Eight justices decided the case could proceed against the board members, that doesn’t sound tentative, Higginson said. Thompson disagreed. The plurality opinion repeatedly stresses that state law controls, and in this case that means the state court should decide if S.B. 8 gives the boards enforcement power, she said.
The nation’s top court made an “Erie guess,” Thompson said, referred to a seminal Supreme Court ruling that state law provides the answer for federal courts deciding state-law questions.
Higginson continued to press Thompson, asking what happens if Texas’ top court decides the Supreme Court’s Erie guess was wrong?
But Thompson agreed with Duncan that the Fifth Circuit needs to know the state court’s answer on whether S.B. 8 gives the boards enforcement power. The court could then decide if it should uphold the lower court’s decision giving the providers standing to sue the boards, she said.
Marc Hearron, the providers’ attorney, argued the Supreme Court’s decision left the Fifth Circuit with no option but to send the case back to the district court. The justices ruled that the case can proceed beyond the motion-to-dismiss stage as to the licensing boards, he said.
But Duncan said he didn’t understand how an injunction against the boards would help. It wouldn’t stop private citizens from bringing S.B. 8 suits in Texas state courts, he said.
Hearron answered that Duncan’s concern wasn’t at issue in this hearing, but Jones reminded him that “this isn’t a press conference.” She later questioned whether injunctions issued by Texas state courts against S.B. 8 plaintiffs gave providers the ability to continue “business as usual.”
Much of the providers’ presentation turned on what, exactly, the Supreme Court did.
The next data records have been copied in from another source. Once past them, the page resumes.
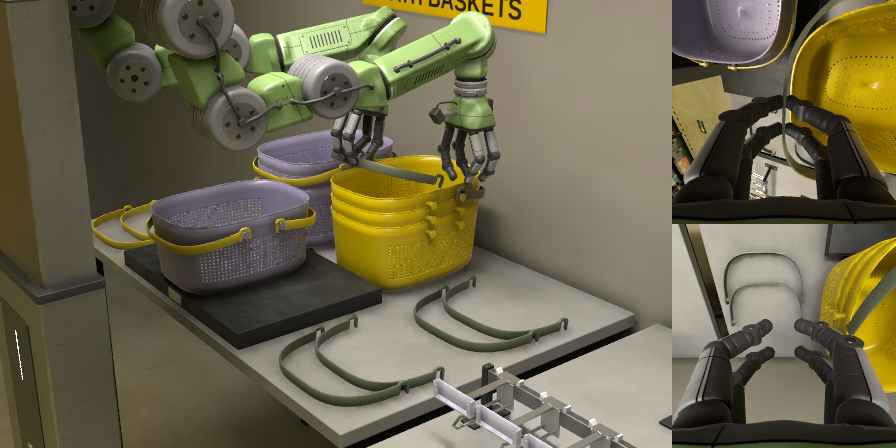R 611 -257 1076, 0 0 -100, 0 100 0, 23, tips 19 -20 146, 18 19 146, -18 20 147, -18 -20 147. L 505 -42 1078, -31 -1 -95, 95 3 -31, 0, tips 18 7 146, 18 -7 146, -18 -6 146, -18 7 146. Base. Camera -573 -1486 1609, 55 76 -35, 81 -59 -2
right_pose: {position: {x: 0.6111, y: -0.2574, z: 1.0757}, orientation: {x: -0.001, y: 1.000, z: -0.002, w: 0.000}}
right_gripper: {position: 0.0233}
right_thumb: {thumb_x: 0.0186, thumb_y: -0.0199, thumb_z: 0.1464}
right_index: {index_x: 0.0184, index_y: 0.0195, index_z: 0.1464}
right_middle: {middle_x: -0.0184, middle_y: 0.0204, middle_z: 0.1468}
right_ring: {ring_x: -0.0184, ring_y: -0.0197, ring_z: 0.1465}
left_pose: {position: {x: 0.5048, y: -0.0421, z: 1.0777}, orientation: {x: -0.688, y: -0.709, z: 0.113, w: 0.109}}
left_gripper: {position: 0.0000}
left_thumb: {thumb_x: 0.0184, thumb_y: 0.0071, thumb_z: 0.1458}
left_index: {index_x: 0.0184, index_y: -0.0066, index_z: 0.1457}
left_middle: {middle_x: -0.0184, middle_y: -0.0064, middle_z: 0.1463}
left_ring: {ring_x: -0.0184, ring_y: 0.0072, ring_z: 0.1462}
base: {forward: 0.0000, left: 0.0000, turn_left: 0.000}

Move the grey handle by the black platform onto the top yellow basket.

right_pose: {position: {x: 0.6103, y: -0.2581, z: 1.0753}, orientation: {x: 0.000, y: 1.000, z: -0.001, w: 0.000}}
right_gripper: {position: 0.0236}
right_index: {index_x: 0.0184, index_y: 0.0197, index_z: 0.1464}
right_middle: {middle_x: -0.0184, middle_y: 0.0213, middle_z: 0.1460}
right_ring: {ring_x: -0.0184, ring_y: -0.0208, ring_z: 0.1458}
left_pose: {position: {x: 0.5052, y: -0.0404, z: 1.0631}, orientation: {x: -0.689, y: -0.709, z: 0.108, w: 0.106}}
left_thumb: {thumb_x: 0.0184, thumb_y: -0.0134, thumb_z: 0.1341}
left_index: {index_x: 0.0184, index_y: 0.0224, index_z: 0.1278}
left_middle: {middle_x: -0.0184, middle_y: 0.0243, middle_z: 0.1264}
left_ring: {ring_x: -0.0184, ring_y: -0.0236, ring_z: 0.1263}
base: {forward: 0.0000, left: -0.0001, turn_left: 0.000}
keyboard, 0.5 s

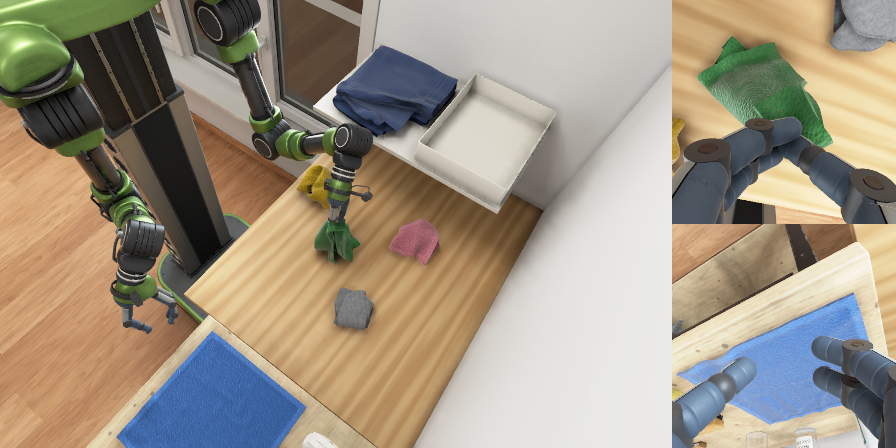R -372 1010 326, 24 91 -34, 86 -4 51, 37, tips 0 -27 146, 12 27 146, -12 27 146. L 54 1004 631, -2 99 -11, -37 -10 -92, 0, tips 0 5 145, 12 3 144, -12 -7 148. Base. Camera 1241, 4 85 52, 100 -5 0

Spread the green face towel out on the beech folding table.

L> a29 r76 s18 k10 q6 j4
The majority of justices ruled on a sovereign immunity question, not a standing question, Hearron said. That issue thus must go back to the district court, he said.
Duncan and Jones both took issue with that characterization.
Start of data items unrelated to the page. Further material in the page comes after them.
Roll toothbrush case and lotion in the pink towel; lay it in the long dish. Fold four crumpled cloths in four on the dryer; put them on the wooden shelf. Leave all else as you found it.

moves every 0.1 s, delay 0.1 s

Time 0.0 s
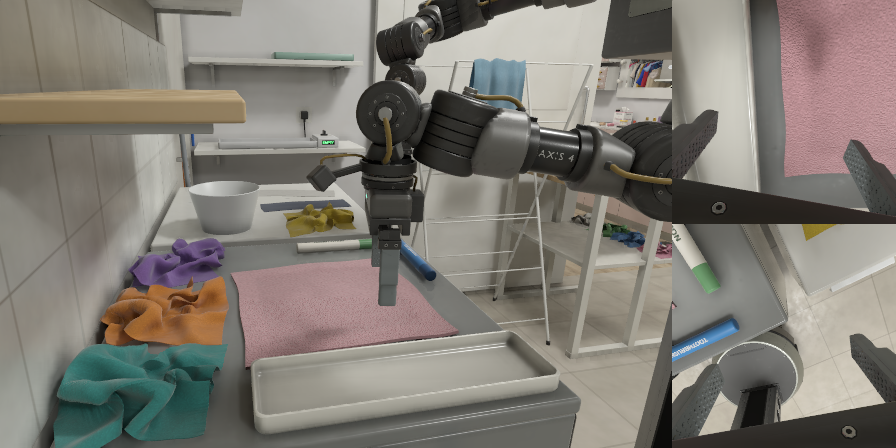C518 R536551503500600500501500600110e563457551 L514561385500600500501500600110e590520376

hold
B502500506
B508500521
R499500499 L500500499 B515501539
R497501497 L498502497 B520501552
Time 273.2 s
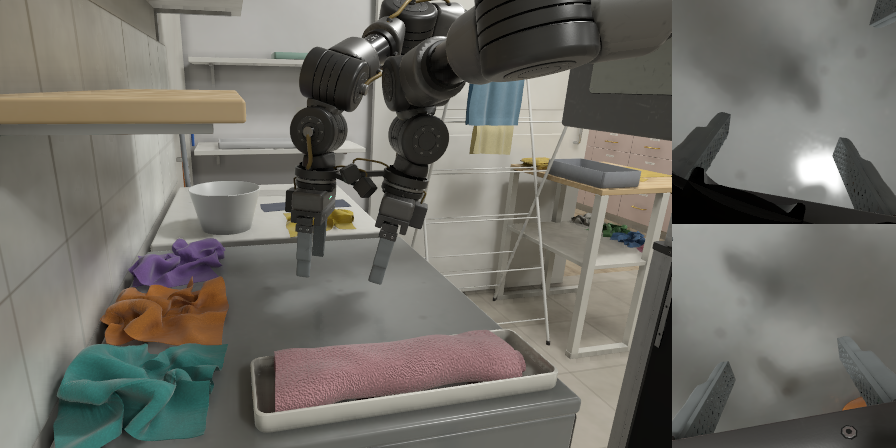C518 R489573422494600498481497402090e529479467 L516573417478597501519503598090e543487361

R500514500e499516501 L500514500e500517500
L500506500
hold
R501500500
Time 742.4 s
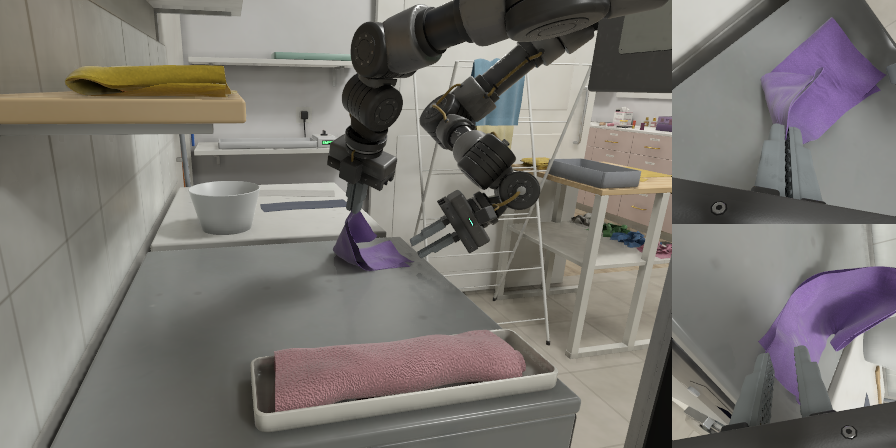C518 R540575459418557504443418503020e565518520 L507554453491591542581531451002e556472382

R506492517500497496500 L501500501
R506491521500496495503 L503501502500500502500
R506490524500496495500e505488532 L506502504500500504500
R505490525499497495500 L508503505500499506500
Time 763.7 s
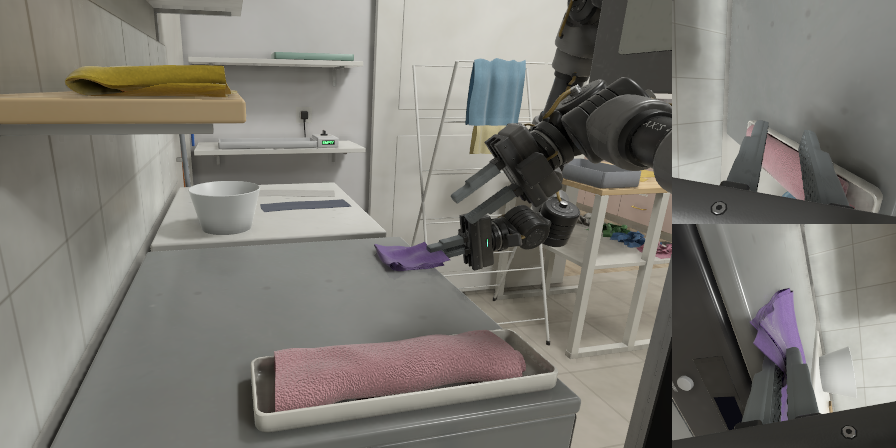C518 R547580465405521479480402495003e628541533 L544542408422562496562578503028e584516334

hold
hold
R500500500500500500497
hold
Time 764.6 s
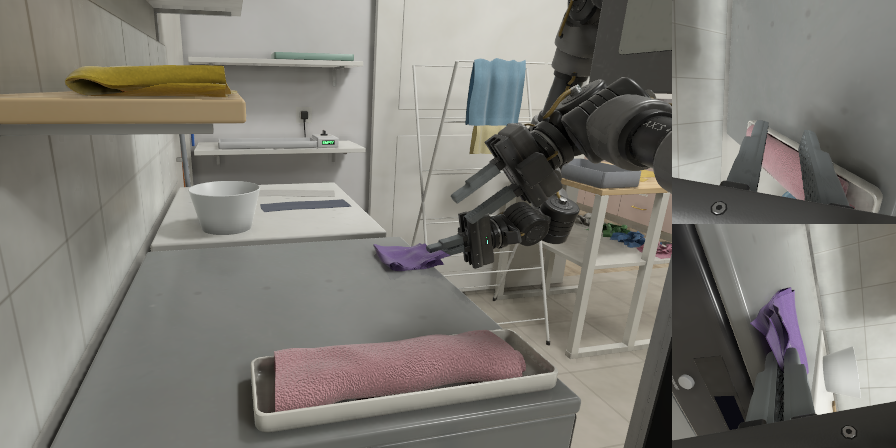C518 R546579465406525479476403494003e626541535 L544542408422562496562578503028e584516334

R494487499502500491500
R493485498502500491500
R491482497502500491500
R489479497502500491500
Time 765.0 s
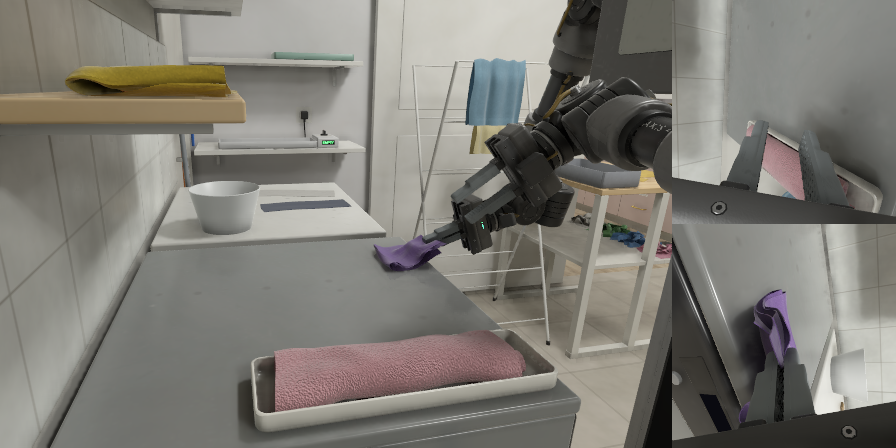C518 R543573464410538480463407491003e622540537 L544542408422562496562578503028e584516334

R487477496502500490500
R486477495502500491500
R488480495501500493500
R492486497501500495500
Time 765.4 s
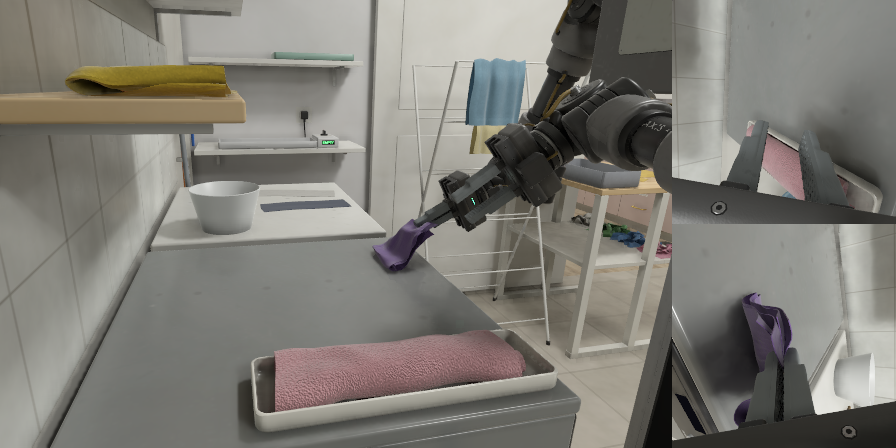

What should the Fifth Circuit do if it refuses to certify the case, and the Texas Supreme Court later says that S.B. 8 doesn’t give the boards power to enforce the law, she said.
“We’ll all have egg on our faces,” Jones said.
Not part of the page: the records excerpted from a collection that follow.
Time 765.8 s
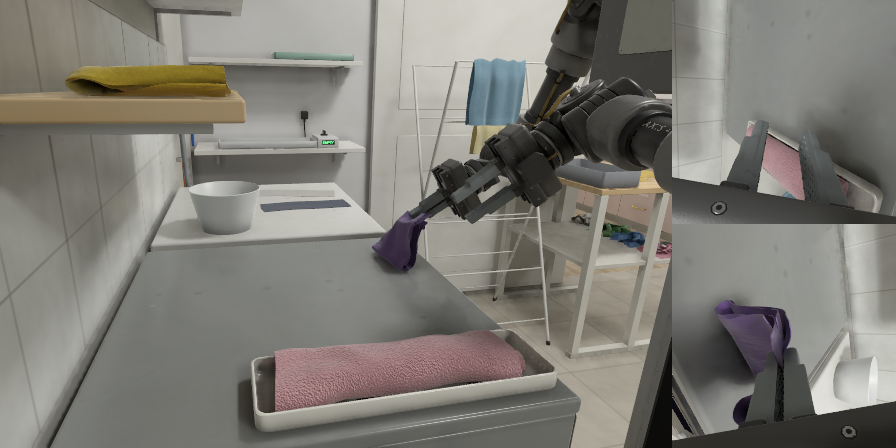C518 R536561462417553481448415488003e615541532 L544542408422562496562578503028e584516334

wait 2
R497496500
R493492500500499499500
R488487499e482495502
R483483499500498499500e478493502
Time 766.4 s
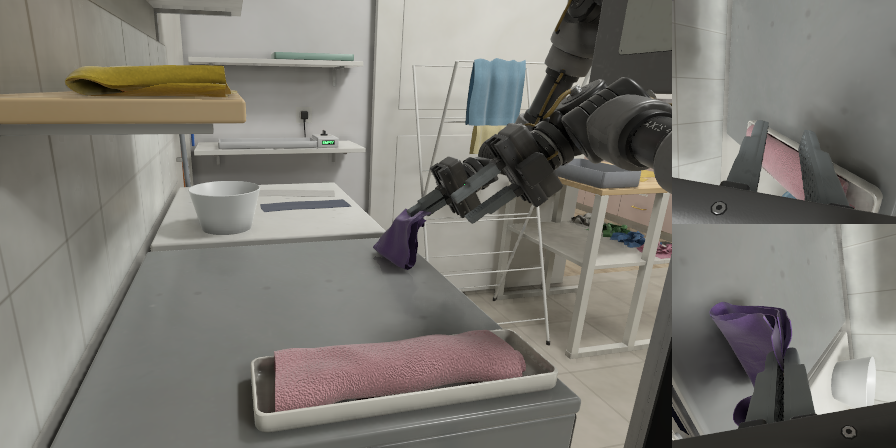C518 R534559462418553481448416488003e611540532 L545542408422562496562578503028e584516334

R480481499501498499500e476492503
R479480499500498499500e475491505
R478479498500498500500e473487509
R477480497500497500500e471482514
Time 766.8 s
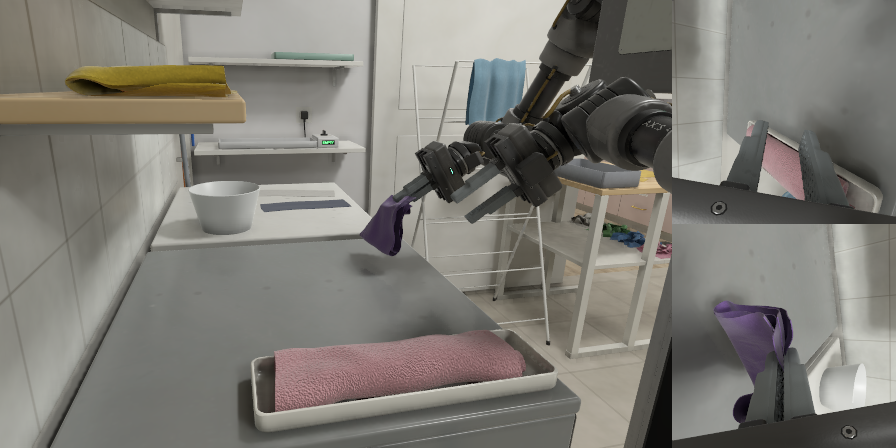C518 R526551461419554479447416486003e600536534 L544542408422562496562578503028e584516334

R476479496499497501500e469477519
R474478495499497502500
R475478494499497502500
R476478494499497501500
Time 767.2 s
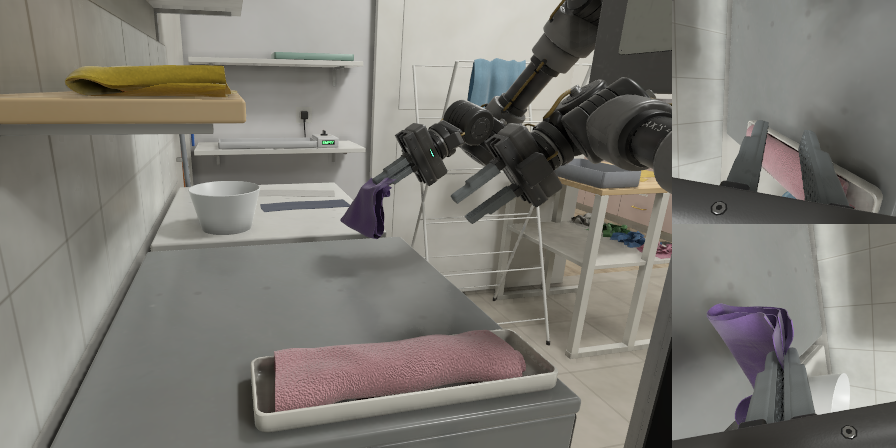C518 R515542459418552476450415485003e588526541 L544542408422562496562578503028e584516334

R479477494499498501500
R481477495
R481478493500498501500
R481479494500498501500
Higginson disagreed, saying certification at this point, after the Supreme Court has spoken, would be second-guessing the high court’s decision.
The judges asked if they should wait on the Supreme Court’s decision on the providers’ petition for a writ of mandamus to stop them from certifying the issue to the Texas Supreme Court. That would result in more delay, as the boards’ response isn’t due until Feb. 3, Jones said.
Jones later asked if the Fifth Circuit should delay the case even further, waiting until the Supreme Court decides if it will overturn Roe v. Wade. That would be contrary to the top court’s directive to the Fifth Circuit to act quickly, Hearron said.
The Texas Attorney General’s Office, Hacker Stephens LLP, and Mitchell Law PLLC represent the defendants. The Center for Reproductive Rights, Morrison & Foerster LLP, American Civil Liberties Union Foundation, American Civil Liberties Union of Texas, Planned Parenthood Federation of America, and Lawyering Project represent the providers.
Planned Parenthood receives funding from Bloomberg Philanthropies, the charitable organization founded by Michael Bloomberg. Bloomberg Law is operated by entities controlled by Michael Bloomberg.
The case is Whole Woman’s Health v. Jackson, 5th Cir., No. 21-50792, oral arguments 1/7/22.